Knee-deep in corporate cash and the river is just starting to rise this election year
Stunning Statistic of the Week:
Amount likely to be spent on issue ads this election season: $3 billion
Most groups don’t disclose funders of broadcast ads despite rules
It’s almost as if the folks at the Federal Election Commission have thrown up their hands and decided that policing the political spending by outside groups just isn’t worth the effort. Consider that in 2004, there was almost complete disclosure on who was paying for the issue ads flooding our airwaves. Today? Not so much. A new Public Citizen study shows that more than two-thirds of outside groups spending heavily on electioneering communications this year are not reporting who is bankrolling their ads – despite rules saying they should.

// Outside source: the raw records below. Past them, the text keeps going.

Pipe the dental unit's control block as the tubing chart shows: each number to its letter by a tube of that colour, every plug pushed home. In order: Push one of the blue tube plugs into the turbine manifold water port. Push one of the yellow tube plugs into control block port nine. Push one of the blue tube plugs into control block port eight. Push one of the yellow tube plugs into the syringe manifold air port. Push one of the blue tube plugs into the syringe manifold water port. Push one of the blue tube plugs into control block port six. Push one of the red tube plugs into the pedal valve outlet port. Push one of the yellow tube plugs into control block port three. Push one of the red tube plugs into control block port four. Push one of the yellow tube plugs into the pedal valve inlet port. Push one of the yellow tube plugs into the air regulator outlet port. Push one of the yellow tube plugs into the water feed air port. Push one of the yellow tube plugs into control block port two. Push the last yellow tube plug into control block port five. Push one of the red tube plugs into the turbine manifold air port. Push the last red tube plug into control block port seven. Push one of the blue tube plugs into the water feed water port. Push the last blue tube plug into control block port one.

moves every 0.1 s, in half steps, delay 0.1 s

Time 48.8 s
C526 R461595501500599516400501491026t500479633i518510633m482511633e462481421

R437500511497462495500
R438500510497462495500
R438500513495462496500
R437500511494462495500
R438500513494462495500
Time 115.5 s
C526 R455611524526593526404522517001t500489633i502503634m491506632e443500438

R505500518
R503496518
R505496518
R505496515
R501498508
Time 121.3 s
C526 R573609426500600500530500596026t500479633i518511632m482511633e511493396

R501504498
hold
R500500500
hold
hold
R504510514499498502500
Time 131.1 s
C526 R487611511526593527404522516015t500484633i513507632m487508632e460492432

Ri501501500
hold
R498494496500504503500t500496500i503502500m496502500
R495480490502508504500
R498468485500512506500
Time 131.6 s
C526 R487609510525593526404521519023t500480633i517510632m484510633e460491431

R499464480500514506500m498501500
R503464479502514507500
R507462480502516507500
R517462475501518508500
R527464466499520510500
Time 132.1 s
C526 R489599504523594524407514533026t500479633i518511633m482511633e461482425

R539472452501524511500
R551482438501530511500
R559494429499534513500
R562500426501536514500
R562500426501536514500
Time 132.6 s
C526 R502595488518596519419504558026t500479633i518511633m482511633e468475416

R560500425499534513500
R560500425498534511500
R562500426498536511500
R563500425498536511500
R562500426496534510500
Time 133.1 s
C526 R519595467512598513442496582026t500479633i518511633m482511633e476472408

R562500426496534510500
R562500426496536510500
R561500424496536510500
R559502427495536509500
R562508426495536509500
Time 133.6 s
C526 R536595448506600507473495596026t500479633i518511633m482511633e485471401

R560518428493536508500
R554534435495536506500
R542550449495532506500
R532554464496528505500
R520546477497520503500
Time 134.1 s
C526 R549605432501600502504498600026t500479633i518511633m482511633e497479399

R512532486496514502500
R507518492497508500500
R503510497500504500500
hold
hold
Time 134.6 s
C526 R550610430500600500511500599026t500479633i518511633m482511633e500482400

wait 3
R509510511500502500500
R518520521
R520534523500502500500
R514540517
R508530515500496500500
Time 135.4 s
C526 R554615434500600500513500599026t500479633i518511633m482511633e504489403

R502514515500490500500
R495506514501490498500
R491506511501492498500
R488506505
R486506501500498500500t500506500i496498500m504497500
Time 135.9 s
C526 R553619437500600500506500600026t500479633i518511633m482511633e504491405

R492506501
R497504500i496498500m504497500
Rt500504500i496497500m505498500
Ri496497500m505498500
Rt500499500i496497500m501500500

California: The buying of a ballot initiative
The suspension of California’s landmark greenhouse gas law is up for a vote, prompting out-of-state oil companies and other wealthy corporate interests to pour money into the state. The billionaire, right-wing Koch brothers have spent $1 million to defeat the law, and energy companies have dropped a cool $7.9 million on it. If oil companies prevail, the law would not take effect in 2012 as scheduled but would be suspended until unemployment dropped. The law requires greenhouse gas emissions to be cut to 1990 levels by 2020.
Get ready for some interesting TV ads in Ohio
Ohio’s ban on corporate funding of broadcast ads is dead. As a settlement to a 2008 lawsuit filed by the anti-abortion group Ohio Right to Life, the state has agreed to void its ban on businesses funding broadcast ads that support specific candidates. The settlement tracks the U.S. Supreme Court’s decision in Citizens United v. Federal Election Commission, which allows corporations to spend unlimited amounts of money to influence elections.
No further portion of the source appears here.